The crawler system 6. height of multithreading intelligent scheduling according to claim 5 is hidden, it is characterised in that: described in step A Account pond includes effective pond for storing effective account data and the expired pond for storing expired account data, it is described effectively One is provided in pond for marking the threshold value of lowest capacity, when the account data amount in effective pond is lower than the threshold value, automatically from Account data is obtained in the expired pond, to guarantee the account data amount in effective pond at twice or more of threshold value.
The crawler system 7. height of multithreading intelligent scheduling according to claim 1 is hidden, it is characterised in that: the URL task Webpage framework, the rendering information architectures such as mode and web page contents of the queue by the task queue generation module according to targeted website It is formed.
The crawler system 8. height of multithreading intelligent scheduling according to claim 1 is hidden, it is characterised in that: the multithreading is climbed Erpoglyph block is opened multiple crawler threads simultaneously and is crawled, and the multithreading crawler module includes message queue module, described to disappear The unexpected message that breath Queue module returns when being crawled by multiple crawler threads forms, and the message queue module will disappear extremely Breath is sent to the scheduling of resource module, and initiates resource request to the scheduling of resource module.
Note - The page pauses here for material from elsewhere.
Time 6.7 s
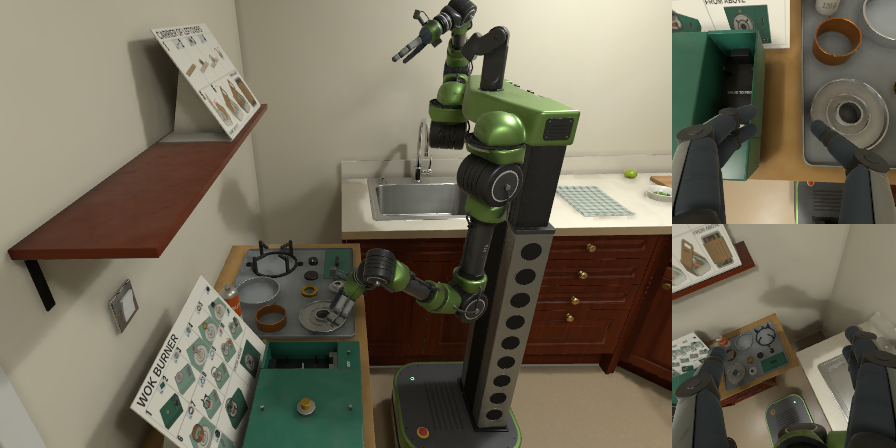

The crawler system 9. height of multithreading intelligent scheduling according to claim 8 is hidden, it is characterised in that: the scheduling of resource Message queue listening thread is equipped in module, to monitor the message of the message queue module sending in real time and according to message content Scheduling of resource is carried out, the scheduling of resource module is based on first in first out and provides effective generation to the multithreading crawler module Manage IP and cookie information.
The crawler system 10. height of multithreading intelligent scheduling according to claim 8 is hidden, it is characterised in that: the database Update module updates storage the normal information for receiving the normal information returned when multiple crawler threads are crawled In relevant database.